Certo, riconosce, “a volte non è facile rimanere davanti al Signore”. Non è facile perché, rileva, “siamo presi da tante cose, da tante persone”, ma “a volte non è facile perché sentiamo un certo disagio, lo sguardo di Gesù ci inquieta un po’, ci mette anche in crisi”. “Ma questo – sottolinea – ci fa bene! Nel silenzio della preghiera Gesù ci fa vedere se stiamo lavorando come buoni operai, oppure forse siamo diventati un po’ degli impiegati; se siamo dei canali aperti, generosi attraverso cui scorre abbondante il suo amore, la sua grazia, o se invece mettiamo al centro noi stessi, e così al posto di essere canali diventiamo schermi che non aiutano l’incontro con il Signore, con la luce e la forza del Vangelo”.
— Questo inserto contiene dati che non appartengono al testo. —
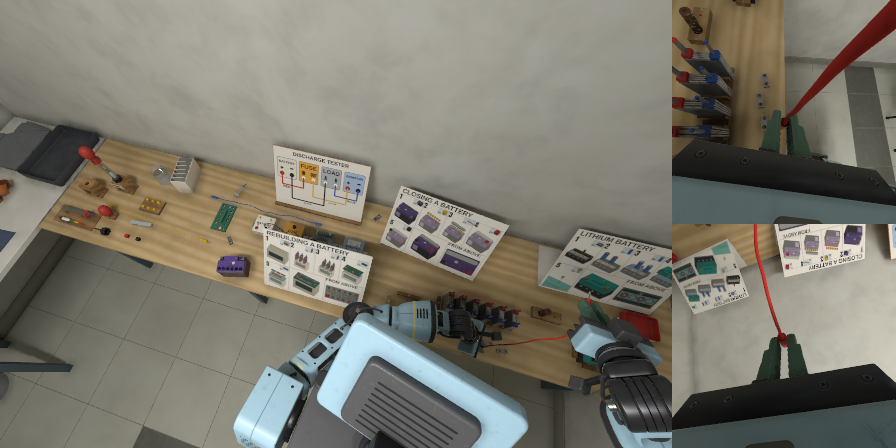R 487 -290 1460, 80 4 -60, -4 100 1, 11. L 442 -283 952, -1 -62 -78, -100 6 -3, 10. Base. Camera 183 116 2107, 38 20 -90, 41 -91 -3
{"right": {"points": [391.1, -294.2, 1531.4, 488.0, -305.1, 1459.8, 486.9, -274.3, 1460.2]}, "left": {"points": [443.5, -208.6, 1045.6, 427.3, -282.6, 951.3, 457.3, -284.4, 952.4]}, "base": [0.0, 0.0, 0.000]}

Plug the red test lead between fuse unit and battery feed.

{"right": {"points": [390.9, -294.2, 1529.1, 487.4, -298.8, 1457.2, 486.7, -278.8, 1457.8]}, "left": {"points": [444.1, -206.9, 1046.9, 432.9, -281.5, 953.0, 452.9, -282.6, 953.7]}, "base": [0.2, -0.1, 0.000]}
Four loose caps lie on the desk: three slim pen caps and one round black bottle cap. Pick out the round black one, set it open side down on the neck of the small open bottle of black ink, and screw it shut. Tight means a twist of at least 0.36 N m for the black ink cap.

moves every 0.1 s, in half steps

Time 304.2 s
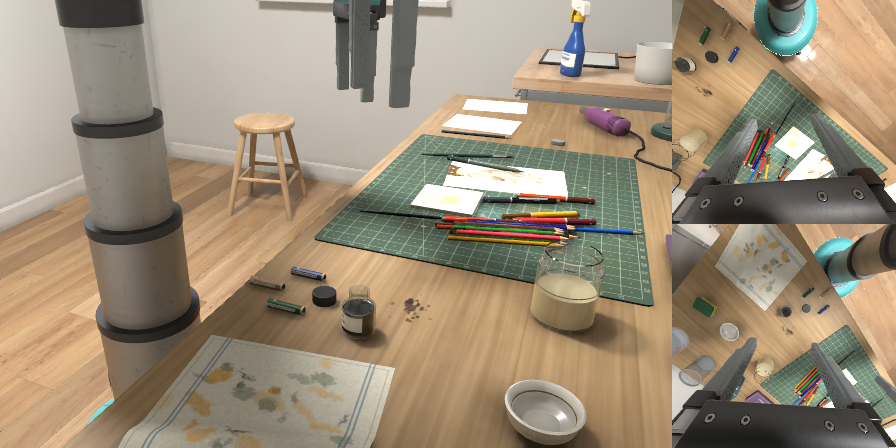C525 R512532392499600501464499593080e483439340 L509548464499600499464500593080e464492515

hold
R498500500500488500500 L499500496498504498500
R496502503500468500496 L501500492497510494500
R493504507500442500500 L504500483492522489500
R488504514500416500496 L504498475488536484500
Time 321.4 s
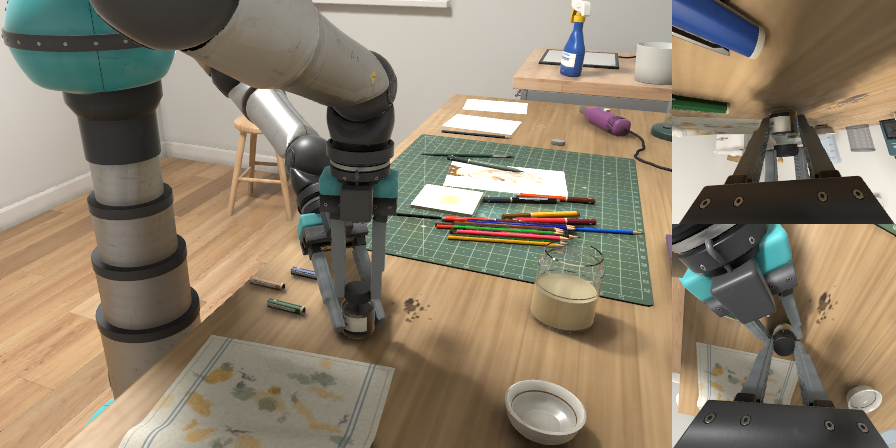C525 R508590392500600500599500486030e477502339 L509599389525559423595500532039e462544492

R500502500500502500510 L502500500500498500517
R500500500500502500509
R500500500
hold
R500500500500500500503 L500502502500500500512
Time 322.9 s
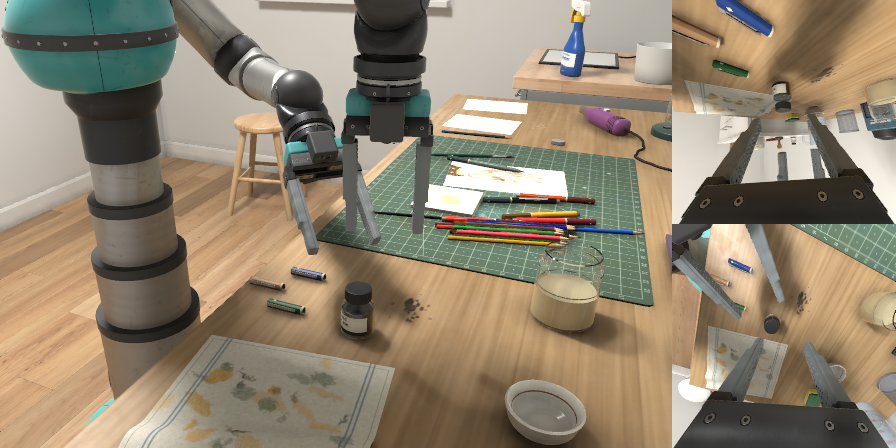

Il Papa condivide quindi con i sacerdoti “la bellezza della fraternità: dell’essere preti insieme, del seguire il Signore non da soli”, non “insieme, pur nella grande varietà dei doni e delle personalità”. “Anche questo non è facile – ammette – non è immediato e scontato”. Prima di tutto, evidenzia, “perché anche noi preti siamo immersi nella cultura soggettivistica di oggi, questa cultura che esalta l’io fino a idolatrarlo”. E poi, avverte, “a causa di un certo individualismo pastorale che purtroppo è diffuso nelle nostre diocesi”. Perciò, esorta il Papa, “dobbiamo reagire a questo con la scelta della fraternità. Intenzionalmente parlo di scelta. Non può essere solo una cosa lasciata al caso, alle circostanze favorevoli”.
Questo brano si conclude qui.